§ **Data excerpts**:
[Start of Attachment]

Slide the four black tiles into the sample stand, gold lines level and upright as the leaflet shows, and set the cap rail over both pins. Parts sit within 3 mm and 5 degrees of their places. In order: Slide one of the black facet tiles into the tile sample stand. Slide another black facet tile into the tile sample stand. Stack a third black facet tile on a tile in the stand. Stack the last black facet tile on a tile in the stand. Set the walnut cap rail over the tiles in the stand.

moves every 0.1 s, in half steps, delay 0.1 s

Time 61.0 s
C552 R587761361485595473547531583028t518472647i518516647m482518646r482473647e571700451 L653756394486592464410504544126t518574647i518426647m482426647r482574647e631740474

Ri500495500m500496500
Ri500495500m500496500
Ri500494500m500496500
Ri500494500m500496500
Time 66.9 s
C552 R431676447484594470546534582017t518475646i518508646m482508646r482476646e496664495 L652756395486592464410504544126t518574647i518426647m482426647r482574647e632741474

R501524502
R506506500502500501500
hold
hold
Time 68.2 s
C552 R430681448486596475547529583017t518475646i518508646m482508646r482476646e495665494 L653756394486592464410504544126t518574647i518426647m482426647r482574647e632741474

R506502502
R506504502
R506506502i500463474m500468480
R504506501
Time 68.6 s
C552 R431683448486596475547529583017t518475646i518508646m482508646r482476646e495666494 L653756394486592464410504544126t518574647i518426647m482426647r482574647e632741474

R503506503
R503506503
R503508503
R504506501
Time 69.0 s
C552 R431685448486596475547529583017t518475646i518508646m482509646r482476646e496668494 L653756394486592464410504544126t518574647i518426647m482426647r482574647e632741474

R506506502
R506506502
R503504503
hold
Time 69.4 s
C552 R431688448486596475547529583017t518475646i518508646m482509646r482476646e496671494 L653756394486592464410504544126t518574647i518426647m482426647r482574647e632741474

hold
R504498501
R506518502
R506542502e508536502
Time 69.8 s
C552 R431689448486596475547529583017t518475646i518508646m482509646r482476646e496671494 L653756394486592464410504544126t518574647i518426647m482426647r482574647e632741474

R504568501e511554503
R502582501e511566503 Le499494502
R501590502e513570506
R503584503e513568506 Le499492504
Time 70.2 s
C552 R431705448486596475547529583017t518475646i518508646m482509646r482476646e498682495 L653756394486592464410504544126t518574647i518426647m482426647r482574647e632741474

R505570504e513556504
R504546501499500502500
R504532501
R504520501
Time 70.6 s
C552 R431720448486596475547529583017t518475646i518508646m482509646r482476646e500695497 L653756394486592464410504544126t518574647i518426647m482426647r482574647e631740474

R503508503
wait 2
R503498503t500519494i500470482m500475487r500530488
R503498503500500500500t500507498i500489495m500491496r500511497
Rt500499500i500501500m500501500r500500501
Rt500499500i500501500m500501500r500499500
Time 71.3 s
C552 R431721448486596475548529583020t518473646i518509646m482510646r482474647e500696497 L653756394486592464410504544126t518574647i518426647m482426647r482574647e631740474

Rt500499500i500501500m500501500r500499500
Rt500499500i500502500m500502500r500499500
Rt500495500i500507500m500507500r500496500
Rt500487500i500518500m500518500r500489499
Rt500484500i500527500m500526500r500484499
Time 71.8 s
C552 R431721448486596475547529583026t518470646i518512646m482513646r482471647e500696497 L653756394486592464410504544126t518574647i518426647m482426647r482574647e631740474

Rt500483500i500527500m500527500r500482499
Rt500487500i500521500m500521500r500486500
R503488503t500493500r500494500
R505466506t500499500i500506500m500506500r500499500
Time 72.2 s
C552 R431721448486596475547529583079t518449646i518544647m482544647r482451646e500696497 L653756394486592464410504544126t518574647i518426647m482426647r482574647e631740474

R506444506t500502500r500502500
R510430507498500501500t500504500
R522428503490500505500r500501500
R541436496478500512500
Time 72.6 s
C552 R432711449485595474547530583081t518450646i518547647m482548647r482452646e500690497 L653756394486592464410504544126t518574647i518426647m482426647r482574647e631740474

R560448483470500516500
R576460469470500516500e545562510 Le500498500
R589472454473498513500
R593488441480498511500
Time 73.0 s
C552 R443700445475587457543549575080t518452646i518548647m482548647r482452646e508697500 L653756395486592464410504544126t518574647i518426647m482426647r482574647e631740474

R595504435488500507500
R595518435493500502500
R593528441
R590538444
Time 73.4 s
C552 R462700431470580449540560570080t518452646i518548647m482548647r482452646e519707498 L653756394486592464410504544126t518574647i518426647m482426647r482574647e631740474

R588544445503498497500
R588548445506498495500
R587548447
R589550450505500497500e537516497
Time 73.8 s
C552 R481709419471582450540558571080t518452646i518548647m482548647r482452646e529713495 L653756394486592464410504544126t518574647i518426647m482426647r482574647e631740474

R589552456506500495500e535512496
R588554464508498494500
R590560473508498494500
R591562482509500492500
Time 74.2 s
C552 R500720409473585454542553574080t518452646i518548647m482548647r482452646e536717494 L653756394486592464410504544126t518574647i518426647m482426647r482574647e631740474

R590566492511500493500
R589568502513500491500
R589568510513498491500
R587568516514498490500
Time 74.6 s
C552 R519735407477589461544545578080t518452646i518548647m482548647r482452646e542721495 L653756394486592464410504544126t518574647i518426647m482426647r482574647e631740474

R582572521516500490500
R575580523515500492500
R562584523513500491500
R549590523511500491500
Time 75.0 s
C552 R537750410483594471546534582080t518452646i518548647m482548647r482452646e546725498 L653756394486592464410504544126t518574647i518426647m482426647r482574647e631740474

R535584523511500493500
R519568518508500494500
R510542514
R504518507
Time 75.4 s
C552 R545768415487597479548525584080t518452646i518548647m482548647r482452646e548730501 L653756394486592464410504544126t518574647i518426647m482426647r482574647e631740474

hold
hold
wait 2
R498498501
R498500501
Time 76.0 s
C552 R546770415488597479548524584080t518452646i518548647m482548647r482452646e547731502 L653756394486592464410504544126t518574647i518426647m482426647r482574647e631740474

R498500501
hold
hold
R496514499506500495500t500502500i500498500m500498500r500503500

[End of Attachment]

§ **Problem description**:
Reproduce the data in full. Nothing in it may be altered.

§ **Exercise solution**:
Slide the four black tiles into the sample stand, gold lines level and upright as the leaflet shows, and set the cap rail over both pins. Parts sit within 3 mm and 5 degrees of their places. In order: Slide one of the black facet tiles into the tile sample stand. Slide another black facet tile into the tile sample stand. Stack a third black facet tile on a tile in the stand. Stack the last black facet tile on a tile in the stand. Set the walnut cap rail over the tiles in the stand.

moves every 0.1 s, in half steps, delay 0.1 s

Time 61.0 s
C552 R587761361485595473547531583028t518472647i518516647m482518646r482473647e571700451 L653756394486592464410504544126t518574647i518426647m482426647r482574647e631740474

Ri500495500m500496500
Ri500495500m500496500
Ri500494500m500496500
Ri500494500m500496500
Time 66.9 s
C552 R431676447484594470546534582017t518475646i518508646m482508646r482476646e496664495 L652756395486592464410504544126t518574647i518426647m482426647r482574647e632741474

R501524502
R506506500502500501500
hold
hold
Time 68.2 s
C552 R430681448486596475547529583017t518475646i518508646m482508646r482476646e495665494 L653756394486592464410504544126t518574647i518426647m482426647r482574647e632741474

R506502502
R506504502
R506506502i500463474m500468480
R504506501
Time 68.6 s
C552 R431683448486596475547529583017t518475646i518508646m482508646r482476646e495666494 L653756394486592464410504544126t518574647i518426647m482426647r482574647e632741474

R503506503
R503506503
R503508503
R504506501
Time 69.0 s
C552 R431685448486596475547529583017t518475646i518508646m482509646r482476646e496668494 L653756394486592464410504544126t518574647i518426647m482426647r482574647e632741474

R506506502
R506506502
R503504503
hold
Time 69.4 s
C552 R431688448486596475547529583017t518475646i518508646m482509646r482476646e496671494 L653756394486592464410504544126t518574647i518426647m482426647r482574647e632741474

hold
R504498501
R506518502
R506542502e508536502
Time 69.8 s
C552 R431689448486596475547529583017t518475646i518508646m482509646r482476646e496671494 L653756394486592464410504544126t518574647i518426647m482426647r482574647e632741474

R504568501e511554503
R502582501e511566503 Le499494502
R501590502e513570506
R503584503e513568506 Le499492504
Time 70.2 s
C552 R431705448486596475547529583017t518475646i518508646m482509646r482476646e498682495 L653756394486592464410504544126t518574647i518426647m482426647r482574647e632741474

R505570504e513556504
R504546501499500502500
R504532501
R504520501
Time 70.6 s
C552 R431720448486596475547529583017t518475646i518508646m482509646r482476646e500695497 L653756394486592464410504544126t518574647i518426647m482426647r482574647e631740474

R503508503
wait 2
R503498503t500519494i500470482m500475487r500530488
R503498503500500500500t500507498i500489495m500491496r500511497
Rt500499500i500501500m500501500r500500501
Rt500499500i500501500m500501500r500499500
Time 71.3 s
C552 R431721448486596475548529583020t518473646i518509646m482510646r482474647e500696497 L653756394486592464410504544126t518574647i518426647m482426647r482574647e631740474

Rt500499500i500501500m500501500r500499500
Rt500499500i500502500m500502500r500499500
Rt500495500i500507500m500507500r500496500
Rt500487500i500518500m500518500r500489499
Rt500484500i500527500m500526500r500484499
Time 71.8 s
C552 R431721448486596475547529583026t518470646i518512646m482513646r482471647e500696497 L653756394486592464410504544126t518574647i518426647m482426647r482574647e631740474

Rt500483500i500527500m500527500r500482499
Rt500487500i500521500m500521500r500486500
R503488503t500493500r500494500
R505466506t500499500i500506500m500506500r500499500
Time 72.2 s
C552 R431721448486596475547529583079t518449646i518544647m482544647r482451646e500696497 L653756394486592464410504544126t518574647i518426647m482426647r482574647e631740474

R506444506t500502500r500502500
R510430507498500501500t500504500
R522428503490500505500r500501500
R541436496478500512500
Time 72.6 s
C552 R432711449485595474547530583081t518450646i518547647m482548647r482452646e500690497 L653756394486592464410504544126t518574647i518426647m482426647r482574647e631740474

R560448483470500516500
R576460469470500516500e545562510 Le500498500
R589472454473498513500
R593488441480498511500
Time 73.0 s
C552 R443700445475587457543549575080t518452646i518548647m482548647r482452646e508697500 L653756395486592464410504544126t518574647i518426647m482426647r482574647e631740474

R595504435488500507500
R595518435493500502500
R593528441
R590538444
Time 73.4 s
C552 R462700431470580449540560570080t518452646i518548647m482548647r482452646e519707498 L653756394486592464410504544126t518574647i518426647m482426647r482574647e631740474

R588544445503498497500
R588548445506498495500
R587548447
R589550450505500497500e537516497
Time 73.8 s
C552 R481709419471582450540558571080t518452646i518548647m482548647r482452646e529713495 L653756394486592464410504544126t518574647i518426647m482426647r482574647e631740474

R589552456506500495500e535512496
R588554464508498494500
R590560473508498494500
R591562482509500492500
Time 74.2 s
C552 R500720409473585454542553574080t518452646i518548647m482548647r482452646e536717494 L653756394486592464410504544126t518574647i518426647m482426647r482574647e631740474

R590566492511500493500
R589568502513500491500
R589568510513498491500
R587568516514498490500
Time 74.6 s
C552 R519735407477589461544545578080t518452646i518548647m482548647r482452646e542721495 L653756394486592464410504544126t518574647i518426647m482426647r482574647e631740474

R582572521516500490500
R575580523515500492500
R562584523513500491500
R549590523511500491500
Time 75.0 s
C552 R537750410483594471546534582080t518452646i518548647m482548647r482452646e546725498 L653756394486592464410504544126t518574647i518426647m482426647r482574647e631740474

R535584523511500493500
R519568518508500494500
R510542514
R504518507
Time 75.4 s
C552 R545768415487597479548525584080t518452646i518548647m482548647r482452646e548730501 L653756394486592464410504544126t518574647i518426647m482426647r482574647e631740474

hold
hold
wait 2
R498498501
R498500501
Time 76.0 s
C552 R546770415488597479548524584080t518452646i518548647m482548647r482452646e547731502 L653756394486592464410504544126t518574647i518426647m482426647r482574647e631740474

R498500501
hold
hold
R496514499506500495500t500502500i500498500m500498500r500503500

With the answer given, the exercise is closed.